2020-02-21 CERL was deployed with the new index strategy but no before and after to compare. However, this is small so we need to wait for LC or such to get a sense of possible improvement
Adam Smith to investigate cost and any issues with setting up a D&A Beta system to allow broader testing of some discovery ideas from this work
John Skiles Skinner to continue discussion with Hathi trust about an API or access to their index
2020-01-31 There is investigation but not sure whether it will result in something we can use
2020-02-14 Some more discussions with Hathi and suggestions was to use current search with debug facility that includes things like facet values in machine readable form (requires either 1) a user account for testing, or 2) to use IP access for our dev machine but there is some issue of fixed external IP for our dev VMs)
2020-02-21 HathiTrust sent over the XML version for one of the queries that John had tried for zero results. This would be the same xml they may be able to open up for us by allowing the IP address of my dev vm to access the URL that would result in XML. Huda set up a controller that parses the xml and returns json with the list of subject heading strings and set of search results being returned (this is the xml version of the search results page that includes subject facet values). John said he should be able to incorporate the subjects and perhaps the results into the zero search results page.
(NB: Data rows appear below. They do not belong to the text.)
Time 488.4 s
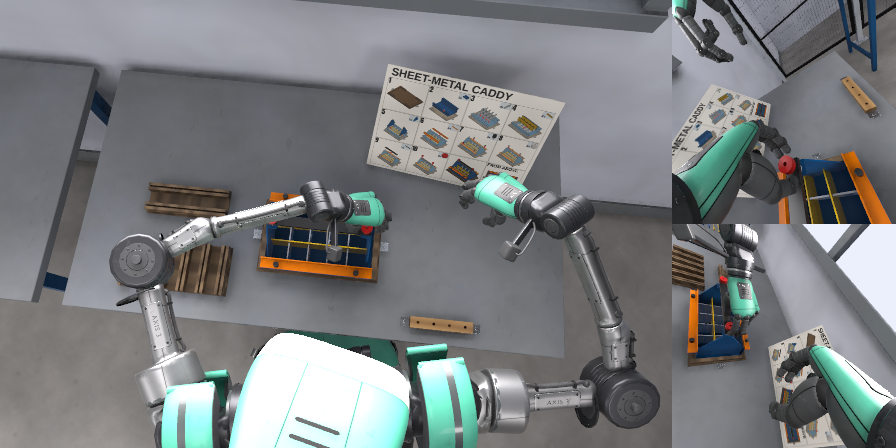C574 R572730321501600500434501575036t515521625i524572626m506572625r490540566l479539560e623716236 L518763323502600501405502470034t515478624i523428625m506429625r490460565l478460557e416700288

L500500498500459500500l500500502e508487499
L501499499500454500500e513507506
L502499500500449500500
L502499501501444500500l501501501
Have a currently insurmountable issue with nested profiles. When create Work profile with nested Instance profile there isn't a URI for the Instance (it just gets hung from a bnode). Without a URI the title of the Instance doesn't get indexed. The Sinopia team are unable to fix this in the near term.
Cataloging work continues with the above limitations
Current Beanstalk deployment on AWS is broken. The Ruby bundler is now not working for unknown reasons – cannot deploy with known good code state so it seems like something in the environment
When deployment issue solved... will then put out CERL and ligatus and extended context for MeSH along with sub-authorities. Also some refactoring associated with monitoring status page (including fixing a memory leak due to a long-used hash - ruby doesn't reclaim space from deleted entries)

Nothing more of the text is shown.